Time and again, heads of states, governments, and community organizations have controlled certain aspects of intimacy, blurring the lines between private domain and what is considered public. Around the world, states intrude on our most intimate spaces by erecting laws limiting whom we can love, with whom we can have sex, and what we do with our own bodies. Although these forms of intimate violence differ from explicitly brutal forms like rape, the state’s intrusion into our private intimate lives reveal a telling story about which people matter, and which people can be subjected to state control. In some countries, including the United States and Poland, the private spaces of women’s bodies are controlled by the state with access to abortions severely restricted – even if the pregnancy was caused by intimate violence – and the menstrual cycles of young women surveilled by state actors. Nearly 69 countries have prohibitions on same sex love, sometimes with draconian punishments including “conversion therapies” or even death. Bodies that do not conform to a standardized binary are subject to examination by doctors and lawyers to determine which bathroom a person can use, which sports team they can join, and whether they have access to life-saving healthcare.

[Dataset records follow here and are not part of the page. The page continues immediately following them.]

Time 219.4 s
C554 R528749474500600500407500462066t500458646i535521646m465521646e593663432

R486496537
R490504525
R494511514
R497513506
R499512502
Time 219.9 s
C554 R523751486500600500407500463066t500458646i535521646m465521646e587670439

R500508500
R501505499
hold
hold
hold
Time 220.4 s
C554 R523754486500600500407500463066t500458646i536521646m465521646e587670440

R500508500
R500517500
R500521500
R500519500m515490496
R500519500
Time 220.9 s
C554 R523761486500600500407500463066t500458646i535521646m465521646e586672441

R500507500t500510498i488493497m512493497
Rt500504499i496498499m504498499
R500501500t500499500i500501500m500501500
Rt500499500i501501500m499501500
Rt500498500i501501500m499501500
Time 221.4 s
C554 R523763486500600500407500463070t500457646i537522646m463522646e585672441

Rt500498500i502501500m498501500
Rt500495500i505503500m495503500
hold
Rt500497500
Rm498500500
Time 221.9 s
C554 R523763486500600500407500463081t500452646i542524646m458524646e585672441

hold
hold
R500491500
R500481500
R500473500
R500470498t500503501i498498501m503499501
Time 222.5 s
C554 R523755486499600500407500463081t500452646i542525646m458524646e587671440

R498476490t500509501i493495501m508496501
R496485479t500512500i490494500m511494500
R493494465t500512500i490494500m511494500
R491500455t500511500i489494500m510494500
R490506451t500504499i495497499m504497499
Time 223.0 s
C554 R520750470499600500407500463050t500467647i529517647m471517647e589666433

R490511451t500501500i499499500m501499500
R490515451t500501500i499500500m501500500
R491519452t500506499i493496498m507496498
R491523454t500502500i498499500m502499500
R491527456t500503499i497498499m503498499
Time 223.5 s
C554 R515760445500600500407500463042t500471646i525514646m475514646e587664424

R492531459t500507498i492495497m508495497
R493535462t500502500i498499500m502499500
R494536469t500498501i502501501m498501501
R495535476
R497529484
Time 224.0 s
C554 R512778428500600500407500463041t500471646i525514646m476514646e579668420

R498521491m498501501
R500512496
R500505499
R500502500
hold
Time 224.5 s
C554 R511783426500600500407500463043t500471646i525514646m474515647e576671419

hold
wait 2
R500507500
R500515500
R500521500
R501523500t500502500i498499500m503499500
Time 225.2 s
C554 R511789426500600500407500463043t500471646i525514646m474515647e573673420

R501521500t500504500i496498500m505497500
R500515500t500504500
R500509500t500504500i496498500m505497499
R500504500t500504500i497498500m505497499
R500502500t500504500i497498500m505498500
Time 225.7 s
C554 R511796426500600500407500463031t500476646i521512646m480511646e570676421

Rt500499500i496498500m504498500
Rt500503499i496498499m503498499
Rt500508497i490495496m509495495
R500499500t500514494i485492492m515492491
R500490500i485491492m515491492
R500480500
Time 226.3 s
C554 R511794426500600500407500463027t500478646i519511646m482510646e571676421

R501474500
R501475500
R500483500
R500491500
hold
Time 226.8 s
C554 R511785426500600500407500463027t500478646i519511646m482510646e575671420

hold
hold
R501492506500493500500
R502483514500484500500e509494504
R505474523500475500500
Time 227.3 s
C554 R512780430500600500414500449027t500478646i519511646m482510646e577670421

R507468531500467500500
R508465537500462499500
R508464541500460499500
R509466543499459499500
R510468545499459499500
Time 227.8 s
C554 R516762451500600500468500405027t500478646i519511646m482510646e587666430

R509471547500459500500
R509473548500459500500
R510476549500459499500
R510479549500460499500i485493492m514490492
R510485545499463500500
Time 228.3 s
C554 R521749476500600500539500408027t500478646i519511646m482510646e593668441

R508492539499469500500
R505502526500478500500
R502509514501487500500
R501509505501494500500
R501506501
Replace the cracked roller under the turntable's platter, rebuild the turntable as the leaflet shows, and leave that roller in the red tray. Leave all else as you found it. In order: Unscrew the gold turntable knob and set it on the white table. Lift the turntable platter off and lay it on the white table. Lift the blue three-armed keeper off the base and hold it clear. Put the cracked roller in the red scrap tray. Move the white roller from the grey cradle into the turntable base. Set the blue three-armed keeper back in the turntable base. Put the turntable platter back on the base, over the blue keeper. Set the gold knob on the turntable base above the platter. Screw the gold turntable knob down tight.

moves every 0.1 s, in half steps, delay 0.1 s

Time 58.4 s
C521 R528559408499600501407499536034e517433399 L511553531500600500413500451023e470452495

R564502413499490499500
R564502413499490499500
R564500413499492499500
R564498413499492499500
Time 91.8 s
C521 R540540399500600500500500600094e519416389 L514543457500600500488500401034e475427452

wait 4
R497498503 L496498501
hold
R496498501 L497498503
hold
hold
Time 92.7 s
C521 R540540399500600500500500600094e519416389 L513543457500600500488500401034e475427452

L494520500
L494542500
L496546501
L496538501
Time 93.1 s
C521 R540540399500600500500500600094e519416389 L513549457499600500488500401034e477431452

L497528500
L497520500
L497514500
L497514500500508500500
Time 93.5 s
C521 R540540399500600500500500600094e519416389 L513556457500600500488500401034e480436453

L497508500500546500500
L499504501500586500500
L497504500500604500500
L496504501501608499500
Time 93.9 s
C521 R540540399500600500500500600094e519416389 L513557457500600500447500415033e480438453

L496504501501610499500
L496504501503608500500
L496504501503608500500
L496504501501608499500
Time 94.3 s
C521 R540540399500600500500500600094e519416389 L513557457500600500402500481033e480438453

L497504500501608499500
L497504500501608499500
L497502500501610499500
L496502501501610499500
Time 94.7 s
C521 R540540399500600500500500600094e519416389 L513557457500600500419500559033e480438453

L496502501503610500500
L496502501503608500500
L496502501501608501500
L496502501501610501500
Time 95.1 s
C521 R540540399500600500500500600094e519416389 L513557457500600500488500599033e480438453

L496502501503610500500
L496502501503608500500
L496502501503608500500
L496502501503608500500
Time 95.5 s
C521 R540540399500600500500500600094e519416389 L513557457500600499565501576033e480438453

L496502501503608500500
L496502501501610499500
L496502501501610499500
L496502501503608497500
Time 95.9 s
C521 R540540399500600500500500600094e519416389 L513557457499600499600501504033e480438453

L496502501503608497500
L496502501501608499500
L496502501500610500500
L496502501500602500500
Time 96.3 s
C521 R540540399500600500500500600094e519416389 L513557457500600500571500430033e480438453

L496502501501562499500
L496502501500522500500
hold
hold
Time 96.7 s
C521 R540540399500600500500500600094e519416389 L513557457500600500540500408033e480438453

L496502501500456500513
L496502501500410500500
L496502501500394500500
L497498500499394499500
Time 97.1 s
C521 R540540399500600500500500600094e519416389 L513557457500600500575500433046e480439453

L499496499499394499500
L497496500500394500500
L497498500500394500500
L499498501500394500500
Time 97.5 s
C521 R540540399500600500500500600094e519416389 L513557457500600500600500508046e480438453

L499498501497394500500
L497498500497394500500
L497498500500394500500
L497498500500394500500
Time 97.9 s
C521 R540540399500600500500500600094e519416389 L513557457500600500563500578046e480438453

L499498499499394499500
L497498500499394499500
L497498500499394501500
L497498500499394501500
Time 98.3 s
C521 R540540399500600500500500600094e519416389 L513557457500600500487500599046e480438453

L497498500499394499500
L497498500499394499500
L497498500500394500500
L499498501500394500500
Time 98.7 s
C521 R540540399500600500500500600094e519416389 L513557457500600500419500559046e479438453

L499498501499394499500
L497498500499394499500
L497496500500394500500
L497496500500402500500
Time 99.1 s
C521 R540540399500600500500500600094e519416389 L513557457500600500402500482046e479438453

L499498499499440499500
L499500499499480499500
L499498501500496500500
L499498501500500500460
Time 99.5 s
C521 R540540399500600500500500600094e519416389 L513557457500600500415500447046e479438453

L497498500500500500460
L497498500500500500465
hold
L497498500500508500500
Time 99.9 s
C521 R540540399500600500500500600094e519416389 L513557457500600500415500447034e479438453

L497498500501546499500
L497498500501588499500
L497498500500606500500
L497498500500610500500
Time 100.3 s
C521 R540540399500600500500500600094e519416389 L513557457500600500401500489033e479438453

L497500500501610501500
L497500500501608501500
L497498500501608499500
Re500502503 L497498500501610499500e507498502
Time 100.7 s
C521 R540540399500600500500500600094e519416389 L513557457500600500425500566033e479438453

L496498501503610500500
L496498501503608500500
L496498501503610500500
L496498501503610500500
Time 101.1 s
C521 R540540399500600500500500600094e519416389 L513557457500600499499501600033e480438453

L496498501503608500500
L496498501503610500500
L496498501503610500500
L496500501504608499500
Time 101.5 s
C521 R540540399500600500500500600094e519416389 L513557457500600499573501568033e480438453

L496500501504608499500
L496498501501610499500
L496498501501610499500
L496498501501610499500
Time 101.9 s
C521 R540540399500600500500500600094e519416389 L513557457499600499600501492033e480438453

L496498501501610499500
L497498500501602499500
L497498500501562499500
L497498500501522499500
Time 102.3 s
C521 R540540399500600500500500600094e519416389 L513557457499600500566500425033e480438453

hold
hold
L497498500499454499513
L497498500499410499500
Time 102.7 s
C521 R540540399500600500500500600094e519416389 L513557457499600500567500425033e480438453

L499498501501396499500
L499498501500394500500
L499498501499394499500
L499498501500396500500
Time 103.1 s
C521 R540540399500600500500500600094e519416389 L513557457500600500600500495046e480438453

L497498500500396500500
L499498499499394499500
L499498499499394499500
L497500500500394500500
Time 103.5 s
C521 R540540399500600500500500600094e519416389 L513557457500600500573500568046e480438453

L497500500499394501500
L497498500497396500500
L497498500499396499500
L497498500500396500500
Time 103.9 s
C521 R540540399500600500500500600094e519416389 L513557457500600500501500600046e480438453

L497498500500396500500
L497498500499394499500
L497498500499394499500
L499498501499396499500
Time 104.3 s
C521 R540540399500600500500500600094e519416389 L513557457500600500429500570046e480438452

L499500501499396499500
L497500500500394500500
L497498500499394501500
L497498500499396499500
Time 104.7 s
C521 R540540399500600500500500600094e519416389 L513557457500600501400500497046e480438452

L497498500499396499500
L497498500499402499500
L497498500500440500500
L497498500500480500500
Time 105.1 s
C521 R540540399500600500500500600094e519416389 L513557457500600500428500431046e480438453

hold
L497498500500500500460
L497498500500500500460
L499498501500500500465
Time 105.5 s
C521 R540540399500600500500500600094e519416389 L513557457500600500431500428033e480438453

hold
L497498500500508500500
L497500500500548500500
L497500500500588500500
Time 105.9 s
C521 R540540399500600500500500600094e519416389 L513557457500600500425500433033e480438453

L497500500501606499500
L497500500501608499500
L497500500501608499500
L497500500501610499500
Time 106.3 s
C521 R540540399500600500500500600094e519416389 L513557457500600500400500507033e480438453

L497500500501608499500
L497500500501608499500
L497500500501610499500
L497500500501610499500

Yet, against all odds, people resist. When authoritarian and fundamentalist forces penetrate the sacred private sphere, tear down communities, condemn gestures of love, people rise up. Some risk everything by crossing the Mediterranean in search of a place they can call home, where they can express themselves without fear or find a job so they can support their family. Others go to the streets to demand rights that should have been theirs to begin with or to protest patriarchy’s control over their lives, education, marriages, and bodies.
When people are struggling, positive intimate relationships can be healing and nurturing. For marginalized or threatened communities, a caring intimate relationship can be incredibly meaningful, shining light within a landscape of hardship and offering individuals a sense of agency and direction. Consider the experience of a migrant family finding a welcoming community as they resettle; a child at a refugee camp forming a close-knit relationship with another child they can trust; or an exiled writer having the freedom to speak their truest opinions and thoughts, allowing them to re-create an intimate relationship with the self. Consider learning how to nurture and love yourself and your own body, despite years of social and political scrutiny and abuse about the color of your skin or your gendered clothing choices.
Intimacy is also embedded in the simplest acts, entangled in the rhythm of everyday life: a kiss, an embrace, interlocked hands, a kind deed; a parent caring for their children; a family snuggled around the fireplace on a cold, wintry evening; the interspecies bonds of care and affection; the sharing of food whether from the same plate, the exchange of a piece of wedding cake between newlyweds, or the offering of paan as a token of love. Intimate encounters may be fleeting, but they can offer hope and meaning when life feels especially difficult.
Despite the concept’s broad parameters, its personal impact is deep, and commonly encompasses profound and memorable experiences. There is also an air of secrecy in intimacy – an expression and experience that is shared with only a few, that occurs only in proximity, and that is deeply personal and private.
This issue of Shuddhashar takes a critical look at intimacy in its myriad forms and considers how it affects communities and individuals both positively and negatively. We hope these multifaceted descriptions of intimacy will inspire you to notice how the concept is interwoven in your personal life and the lives of others.